薛緋衣咬著竹籤子,在冷風裡哆嗦了兩下,「怎麼有種,我們正面對著玄術界最大陰謀的感覺?」說完,把自己嚇到了,連忙張嘴就吃了一個魚丸。
「你說得也沒錯。」
「欸,你們聽到沒?我剛剛好像聽見了龍婆婆的聲音,好奇怪啊,難道我太想她了?哈哈!」薛緋衣說完,就看見面前的三個人都看向他的身後,張了張嘴,「你們不要逗我玩兒——呃,不是吧?」
龍婆婆等他轉過頭,才笑眯眯地,「小壯原來一直都很想念我?」
「您怎麼在這裡?」薛緋衣誇張地往後跳了半步,把星盤舉在胸前,看見在龍婆婆身後不遠處,停著一輛黑色的汽車,「欸欸,您是怎麼找到我們的?」
從包裡拿了幾個巧克力出來,一人兩顆,龍婆婆一邊分一邊回答薛緋衣,「你們是不是在派出所被查檔案了?只要有人查你們的檔案,玄委會那邊就會自動追蹤。
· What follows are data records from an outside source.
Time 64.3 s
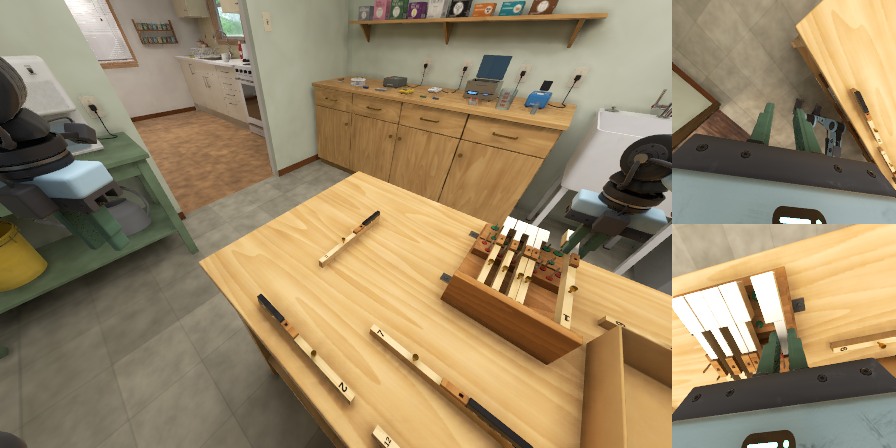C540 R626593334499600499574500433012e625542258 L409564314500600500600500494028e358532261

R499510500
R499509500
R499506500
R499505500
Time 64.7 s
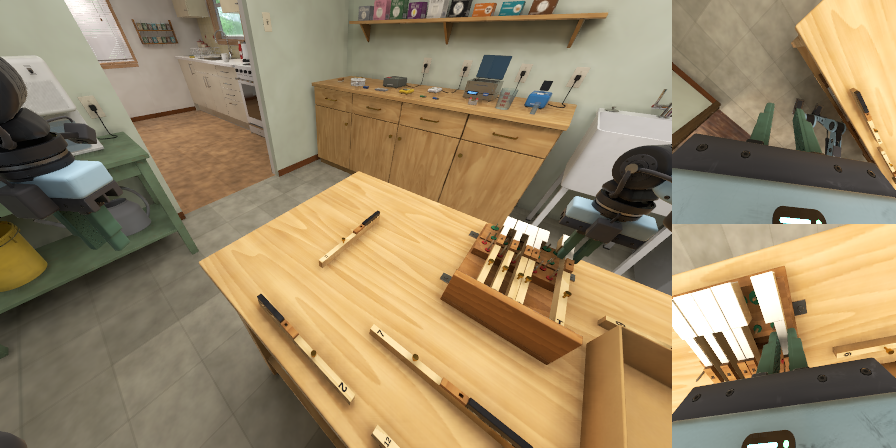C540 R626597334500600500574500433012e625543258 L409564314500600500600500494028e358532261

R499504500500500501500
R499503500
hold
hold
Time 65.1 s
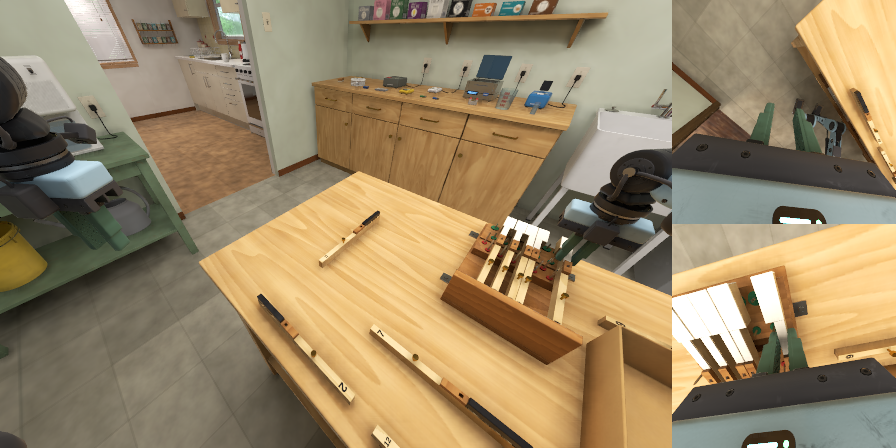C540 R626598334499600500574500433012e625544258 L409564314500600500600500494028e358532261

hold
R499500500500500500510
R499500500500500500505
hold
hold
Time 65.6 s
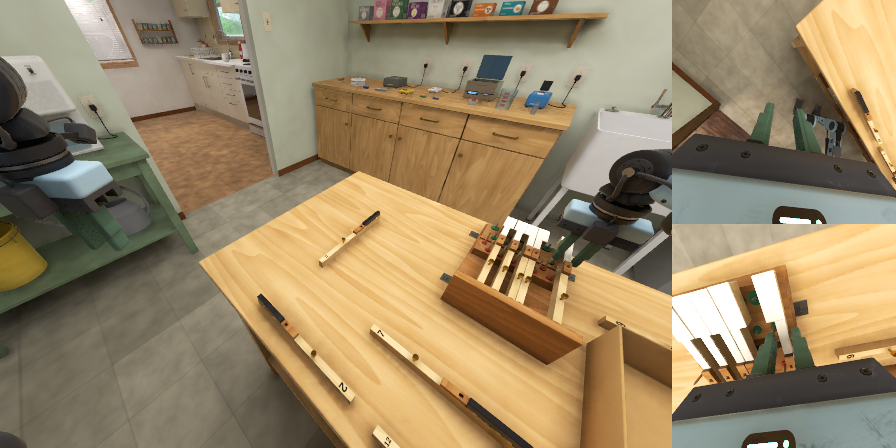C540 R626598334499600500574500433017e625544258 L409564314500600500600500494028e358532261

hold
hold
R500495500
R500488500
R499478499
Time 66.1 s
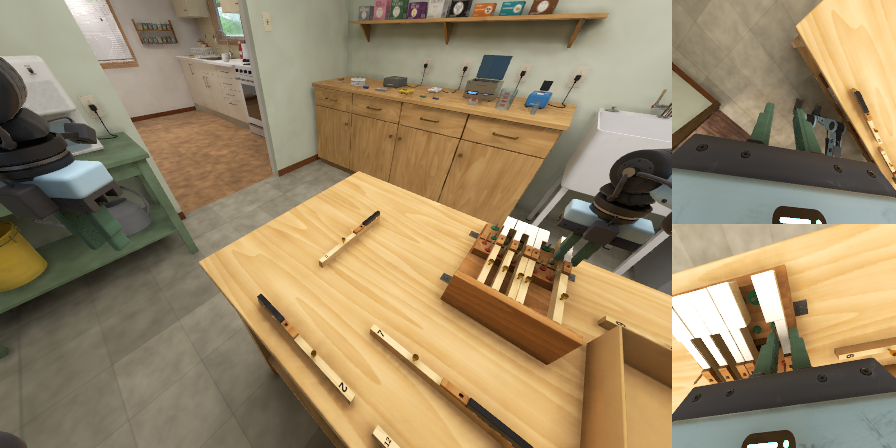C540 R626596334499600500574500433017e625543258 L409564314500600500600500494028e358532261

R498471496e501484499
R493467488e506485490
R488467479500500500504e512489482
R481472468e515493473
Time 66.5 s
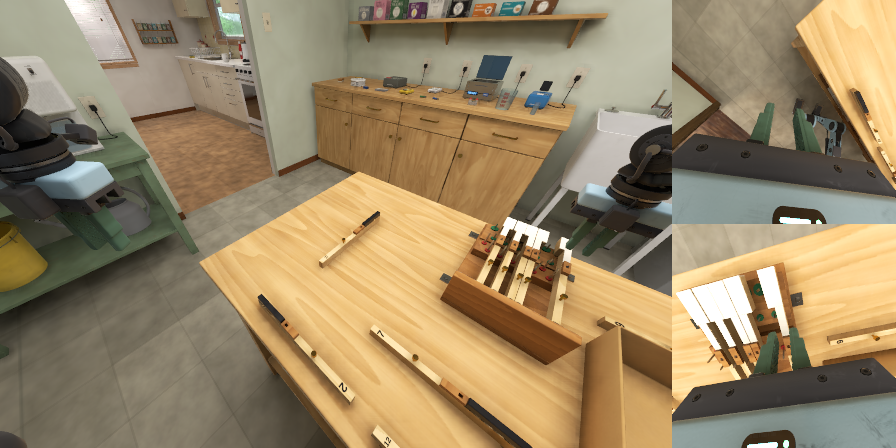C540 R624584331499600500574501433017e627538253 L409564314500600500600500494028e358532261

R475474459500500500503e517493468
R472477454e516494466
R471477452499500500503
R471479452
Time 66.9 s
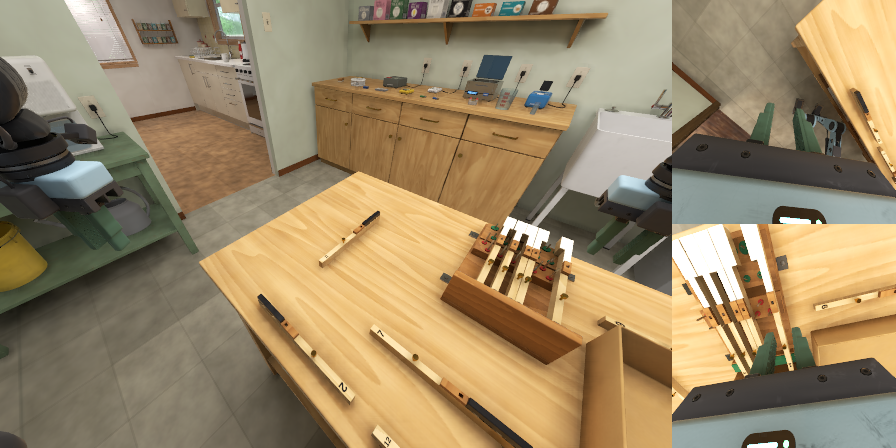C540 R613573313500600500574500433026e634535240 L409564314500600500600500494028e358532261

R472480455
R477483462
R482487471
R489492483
不過大半夜把我們樂的,今年都快年底了,就你們幾個被抓進了局子。」
陸爻剝了糖放嘴裡,白巧克力的甜香味兒瞬間瀰漫開,他彎了彎眼睛,「我們從幻境裡一出來,正好就碰見在案發現場巡邏的警-察,跑了一段。但對方有軍犬,我們看跑不了,乾脆就沒跑了。」
余長生進行總結,「識時務者,為俊傑。」
而玄戈趁著他們說話的當口,把自己手裡的一顆白巧克力,塞進了陸爻的衣服口袋裡。
龍婆婆假裝沒看見,又問,「你們現在吃飽了嗎?」
「飽了飽了,我吃了四十幾塊錢的關東煮,余土豪請客!」
「嗯,吃飽了就好。」龍婆婆點頭,「那走吧,去收收尾。」
黑色的七座車暢通無阻地開進了S大,時間已經是午夜,校園裡空蕩蕩的,只有路燈還亮著。
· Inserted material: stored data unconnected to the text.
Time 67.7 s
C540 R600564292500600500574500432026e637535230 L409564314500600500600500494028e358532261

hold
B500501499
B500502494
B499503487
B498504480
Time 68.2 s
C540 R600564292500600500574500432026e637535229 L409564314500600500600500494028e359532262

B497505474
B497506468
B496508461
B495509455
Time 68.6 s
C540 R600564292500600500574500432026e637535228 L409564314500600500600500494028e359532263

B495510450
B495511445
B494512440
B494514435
一路到了人工湖邊,陸爻剛下車,就發現原本在湖邊站崗的警-察已經不見了。或許是聽到動靜,一個身穿製服的高大男人迎了上來,朝龍婆婆點頭致意,「龍老,好久不見了。」
「不見才好,這不,一見面啊,就又是有事發生。」寒暄了兩句,龍婆婆指了指陸爻幾個,「這次我是躲了清閑,這幾個小的忙了一晚上,還去派出所喝了茶。」
對方是一個三十幾歲的中年人,陸爻注意到對方的肩章,應該是軍-方的人,職位很高。
「我姓方,可以叫我方隊長,」這個人雖然習慣不苟言笑,但態度拿捏得很好,「今天辛苦四位了。」與其說是感謝,不如說是順著龍婆婆的話表示友好。
龍婆婆和方隊長走在前面,隔著一段距離,隱隱聽見兩人在商量著什麼。薛緋衣想了想,把手籠在袖子裡,聲音壓低,「你們看出了些什麼?來說說?」
他自己先開口,「文昌第六星,司祿,這人官運亨通,扶搖直上,一路上順風順水,少有波折。伐星大盛,主殺,星象上,離帝星很近,實權人物啊。」
余長生接著說到,「父輩四代以上,都是軍將,殺戮深,功德也深厚,應是為國為民。福澤延綿,兩代內,不會垮台。近段時間身體有小病,十五天內應該能治好。」
薛緋衣一直看著那個自稱方隊的人,應該是聽見了他們的「悄悄話」,腳步明顯有兩秒的停滯。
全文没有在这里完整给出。